While that damage ultimately repairs itself with increased mobility, the soft tissue immediately after stretching is under stress. This stress, combined with the additional demands of a heavy workout or game, can theoretically make you more vulnerable to injury.
The second topic of heated debate focuses on what type of stretching athletes should do prior to an event. Many experts now believe that static stretching (easing into a position and holding it for ten seconds or more) shouldn’t be done before a heavy workout or competition because it can decrease your speed, strength and overall performance.
It is known from Doppler Tests that blood flow becomes restricted when passing through tight and restricted tissues.
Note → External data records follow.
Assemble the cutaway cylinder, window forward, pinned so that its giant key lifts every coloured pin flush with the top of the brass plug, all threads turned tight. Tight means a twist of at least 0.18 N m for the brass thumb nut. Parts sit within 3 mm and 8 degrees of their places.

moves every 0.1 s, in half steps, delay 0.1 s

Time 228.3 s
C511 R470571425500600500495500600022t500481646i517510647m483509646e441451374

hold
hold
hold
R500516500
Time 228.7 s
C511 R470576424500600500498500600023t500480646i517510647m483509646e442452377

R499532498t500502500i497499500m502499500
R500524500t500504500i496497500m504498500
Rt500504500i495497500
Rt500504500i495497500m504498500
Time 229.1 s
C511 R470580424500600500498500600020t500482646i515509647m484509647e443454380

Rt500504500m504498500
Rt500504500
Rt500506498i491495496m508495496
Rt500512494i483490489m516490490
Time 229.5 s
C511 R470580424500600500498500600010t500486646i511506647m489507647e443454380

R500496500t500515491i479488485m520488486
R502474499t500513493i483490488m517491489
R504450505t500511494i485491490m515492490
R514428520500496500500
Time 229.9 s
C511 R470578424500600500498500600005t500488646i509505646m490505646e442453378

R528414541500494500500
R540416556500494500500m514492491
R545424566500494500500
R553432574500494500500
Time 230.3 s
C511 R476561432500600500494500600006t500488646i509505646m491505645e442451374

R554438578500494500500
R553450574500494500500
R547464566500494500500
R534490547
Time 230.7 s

Some experts believe that by as few as five seconds of holding a stretch, the flow of blood and oxygen to the muscle you are targeting slows down, resulting in lactic acid build up that can lead to muscle fatigue on the sport field, hence slowing down the athletes.
Guidelines to Stretch By
Warm up before you stretch and after major activity. Most experts now agree that a dynamic stretch is best prior to your activity (particularly using moves that mimic those you’re about to do) and a full stretch is best done after major activity is over – or as a standalone workout.
Never bounce.Hard bouncing creates micro-tears in your muscles that leave scar tissue which leaves you even tighter. Using momentum of your body to achieve greater range is a cheat that can injure you.
Relax and breathe. If you’re stressed and holding your breath, you won’t achieve increased flexibility because oxygen isn’t flowing properly to your tissues.
Stretch both sides. Admittedly, one side is often tighter than the other and might require a little more work, but both sides should be stretched. And that means right to left as well as front to back, since muscles work in pairs.
Be aware of muscle imbalances and/or pain. While most of us are not equally flexible from one side to the other, severe differences – or extreme issues with normal Range of Motion -- might indicate a skeletal misalignment or other issues.
Take the simple toe touch, for example. For some of us, it’s not so simple, while others of us can flat palm the floor with no trouble. This might be a function of pure genetics, but if a tug or pain is felt in the low back or anywhere else, it could also be a function of a misaligned pelvis, tight adductors, calves, even the soles of the feet could be tight. So most of all…
Strive for gains without pain. That means you should push only to the point of tightness. You must apply yourself to improve flexibility, but pain is not part of the equation.
Above all, stretching should feel good – not like a Medieval Torture.